The Sheriff Catches a Bride (26 page)

Read The Sheriff Catches a Bride Online

Authors: Cora Seton

Tags: #Romance, #Cowboys, #Contemporary, #Adult

“What if those men have been in touch with people back in Afghanistan? Do you really believe there aren’t any pictures of this girl anywhere? All it takes is a text or e-mail and they’ll know exactly who she is. The Taliban don’t just let people go—certainly not some woman who knows details about their operations in this country. Are you forgetting 9-11? These people are not stupid.”

The women exchanged another look.

“It doesn’t matter,” Autumn said, her eyes wide with concern. “In any case, we can’t tell you where they are.”

“Why not?” he thundered.

“Because we don’t know.”

Rose surged awake
when someone gripped her wrist.

“Someone’s outside,” Fila whispered in her ear. “I just heard a car door slam.”

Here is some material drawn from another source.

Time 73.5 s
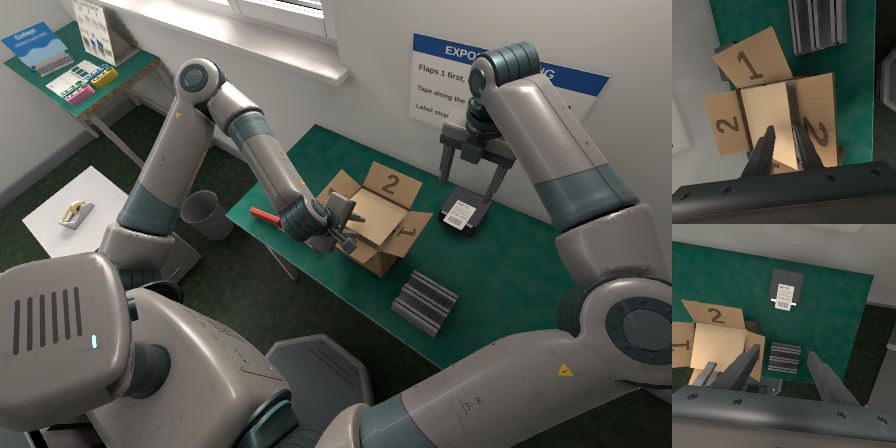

She stilled and listened. At first all was quiet, but then she heard a strange metallic creak, like a heavy door being opened. There was a clunk as something hit the ground and all was still again.

She knew that sound. She’d heard it a dozen times, although she couldn’t place it right away. It brought to mind ranches—Ethan and Rob and Jamie on their horses…“That was the tailgate of a horse trailer,” Rose whispered.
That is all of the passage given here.